MARCH 26: TTSH's Emergency Department takes over the role of Sars screening. Five more hospital workers are diagnosed with Sars, bringing the total to 74. Nine are seriously ill.
MARCH 27: All schools - from pre-school to junior college - shut. First Sars patients discharged from hospital.
MARCH 29: Of the 86 people hit by Sars, 25 are discharged. Screening of passengers starts at Changi Airport.
MARCH 31: Airport checks on Sars are tightened. Third Sars patient dies.
APRIL 2: Fourth Sars patient dies.
APRIL 3: Fifth person with Sars dies.
APRIL 5: Sixth death: Miss Chong Pei Ling, 29, who had rushed to the hospital from the airport after returning from a trip to Hong Kong and Beijing.
WHO doctor Carlo Urbani, who had warned the public of Sars, succumbs to the virus in a Bangkok hospital. Outbreak of Sars occurs at SGH. Patients and staff are moved to TTSH.
APRIL 7: TSH cardiology medical officer Dr Ong Hok Su dies. Former Prime Minister Goh Chok Tong announces the formation of a Ministerial Combat Unit for Sars.
School closure is extended. Singapore Armed Forces scales down its overseas training, courses and conferences.
APRIL 8: Number of Sars patients: 157, with 37 probable, 74 suspect and 46 observation cases.
APRIL 11: Launch of the Courage Fund, offering financial relief to Sars victims hospitalised or quarantined during the outbreak.
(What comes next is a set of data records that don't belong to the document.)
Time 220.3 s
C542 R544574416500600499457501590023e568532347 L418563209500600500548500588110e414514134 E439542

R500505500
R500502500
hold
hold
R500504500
APRIL 14: Secondary schools reopen.
APRIL 16: Primary and childcare centres reopen.
APRIL 17: The Ministry of Health announces plans to convert Ren Ci Community Hospital into isolation facilities in order to handle the next outbreak.
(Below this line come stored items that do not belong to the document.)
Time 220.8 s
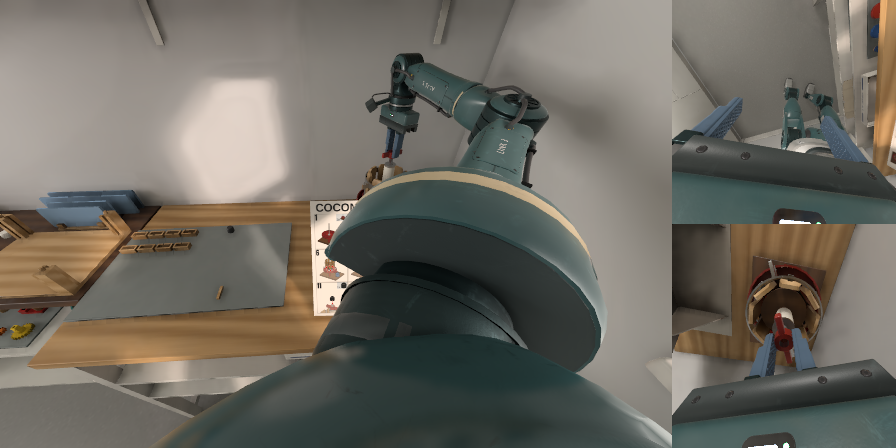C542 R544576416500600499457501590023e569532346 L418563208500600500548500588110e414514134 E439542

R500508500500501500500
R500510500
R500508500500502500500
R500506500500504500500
The Government tops up the Courage Fund with $1 million, awarding it Institution of Public Character status.
APRIL 20: Sars outbreak at Pasir Panjang Wholesale Market. It shuts for 10 days.
APRIL 22: SGH vascular surgeon Alexandre Chao dies from Sars.
APRIL 23: All departing passengers at Changi Airport have their temperatures checked by thermal imaging scanners before going through immigration.
MAY 7: First 40 container isolation rooms ready for operation.
MAY 11: Nurse Hamidah Ismail dies on Mothers' Day.
MAY 18: One more Sars patient is diagnosed, dashing Singapore's hope of being taken off the WHO's list of Sars-affected areas. He would be Singapore's last Sars patient.
MAY 31: WHO declares Singapore Sars-free.